Nesse sentido, o vale-gasolina representa um aporte de R$ 3 bilhões, mas só entrará em prática se houver recurso no caixa do governo federal. As medidas aprovadas recentemente pelo Congresso limitam ainda impostos federais e o ICMS aplicados sobre os combustíveis, com um impacto potencial de R$ 0,60 por litro.
Como outros países enfrentam a alta dos combustíveis
Governos anunciam medidas como cortes de impostos, subsídios e auxílios financeiros à população
Canadá — As diferentes províncias que integram o país estão discutindo formas de baratear o custo do combustível. Regiões como Alberta, a quarta mais populosa do país, anunciou que vai abrir mão temporariamente, a partir de abril, do imposto que lhe cabe na composição do preço praticado nas bombas. A medida seguiria valendo enquanto o barril de petróleo ficar acima de US$ 80.
Chile — O país sul-americano já havia implantado, há vários anos, uma fórmula que combina dois fundos de estabilização de preços (que acumulam reservas que podem ser utilizadas para compensar elevações) com um sistema de taxação variável — se o preço sobe muito, o imposto é reduzido, e vice-versa.
Dinamarca — Um conselho que define políticas tributárias anunciou que vai oferecer deduções maiores no Imposto de Renda a trabalhadores que viajam longas distâncias utilizando transporte público ou particular até o serviço. O benefício é concedido com base na quantidade de quilômetros percorrida para ir e voltar do trabalho, desde que os dois trajetos somem mais de 24 quilômetros.
Estados Unidos — Ao lado de mais 30 países aliados, decidiram liberar 60 milhões de barris de petróleo de reservas estratégicas para ampliar a oferta do produto e, assim, tentar segurar o aumento no preço do petróleo. Além disso, há um crescente debate no país sobre a possibilidade de suspender ou reduzir temporariamente impostos regionais ou federal sobre os combustíveis. Alguns Estados já estão votando propostas nesse sentido.
Itália — Ainda no final do ano passado, os italianos aprovaram um orçamento para 2022 com previsão de cortes de impostos no valor de 7,5 bilhões de euros para compensar desafios como o encarecimento da energia. Neste ano, foram anunciadas novas medidas, como redução do imposto sobre o gás para 5% e aumento de bônus sociais para famílias mais pobres.
Japão — O país já oferecia um subsídio a distribuidoras equivalente a cinco ienes por litro de combustível (pouco mais de R$ 0,20) a fim de controlar o preço em ascensão. Com o agravamento da crise em razão do conflito na Ucrânia, o governo ampliou o teto do benefício para até 25 ienes (pouco mais de R$ 1).
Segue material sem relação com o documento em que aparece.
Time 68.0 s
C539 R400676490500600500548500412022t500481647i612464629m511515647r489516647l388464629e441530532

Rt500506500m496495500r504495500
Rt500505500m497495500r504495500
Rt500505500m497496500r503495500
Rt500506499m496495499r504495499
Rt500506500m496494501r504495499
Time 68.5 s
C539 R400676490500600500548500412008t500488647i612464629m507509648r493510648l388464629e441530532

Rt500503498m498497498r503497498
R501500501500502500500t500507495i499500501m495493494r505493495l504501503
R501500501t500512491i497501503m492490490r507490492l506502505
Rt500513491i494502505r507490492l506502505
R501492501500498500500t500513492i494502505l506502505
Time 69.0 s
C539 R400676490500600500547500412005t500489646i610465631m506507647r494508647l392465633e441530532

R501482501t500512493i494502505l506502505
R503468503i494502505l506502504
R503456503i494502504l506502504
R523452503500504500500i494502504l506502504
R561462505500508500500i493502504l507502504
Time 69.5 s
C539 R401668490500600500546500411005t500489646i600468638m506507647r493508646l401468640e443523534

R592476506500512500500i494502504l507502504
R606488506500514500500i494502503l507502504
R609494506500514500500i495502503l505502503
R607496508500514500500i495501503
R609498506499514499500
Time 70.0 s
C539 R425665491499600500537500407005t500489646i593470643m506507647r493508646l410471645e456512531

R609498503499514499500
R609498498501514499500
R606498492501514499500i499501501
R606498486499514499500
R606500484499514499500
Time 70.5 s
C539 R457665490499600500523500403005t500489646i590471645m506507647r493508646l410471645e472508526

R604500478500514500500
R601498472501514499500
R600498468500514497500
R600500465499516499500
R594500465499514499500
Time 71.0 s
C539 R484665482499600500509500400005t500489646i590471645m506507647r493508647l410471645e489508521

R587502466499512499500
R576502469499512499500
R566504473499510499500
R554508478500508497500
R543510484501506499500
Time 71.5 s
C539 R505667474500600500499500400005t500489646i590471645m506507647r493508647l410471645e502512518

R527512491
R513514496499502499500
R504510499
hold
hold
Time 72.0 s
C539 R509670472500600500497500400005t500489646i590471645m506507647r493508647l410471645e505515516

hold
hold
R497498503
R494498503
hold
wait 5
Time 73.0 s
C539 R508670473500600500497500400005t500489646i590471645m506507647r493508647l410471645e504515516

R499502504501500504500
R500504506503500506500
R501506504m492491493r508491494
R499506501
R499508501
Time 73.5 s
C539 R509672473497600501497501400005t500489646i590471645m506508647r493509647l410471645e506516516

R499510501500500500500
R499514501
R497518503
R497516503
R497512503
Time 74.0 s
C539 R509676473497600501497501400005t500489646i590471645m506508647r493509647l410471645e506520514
Para sustentar essa medida, foram disponibilizados inicialmente US$ 3 bilhões de fundos de reserva emergenciais.
Portugal — Ainda em novembro do ano passado, o governo criou um sistema de vouchers que garantem um reembolso de 10 centavos de euro por litro, até o limite de 50 litros mensais (cinco euros ao mês, ou cerca de R$ 27). Em razão do aprofundamento da crise, em março esse valor foi ampliado para 20 euros (R$ 110). Ao se inscrever no programa do governo, o consumidor recebe o reembolso em sua conta bancária em até dois dias úteis após abastecer o veículo.
Tailândia — Embora o país conte com um fundo de estabilização de preços, em fevereiro o governo concordou em cortar pela metade, pelos três meses seguintes, o imposto sobre o diesel. A medida foi adotada porque o fundo não teria recursos suficientes, por si só, para evitar a escalada dos preços na bomba. O impacto dos cortes é estimado em R$ 2,5 bilhões.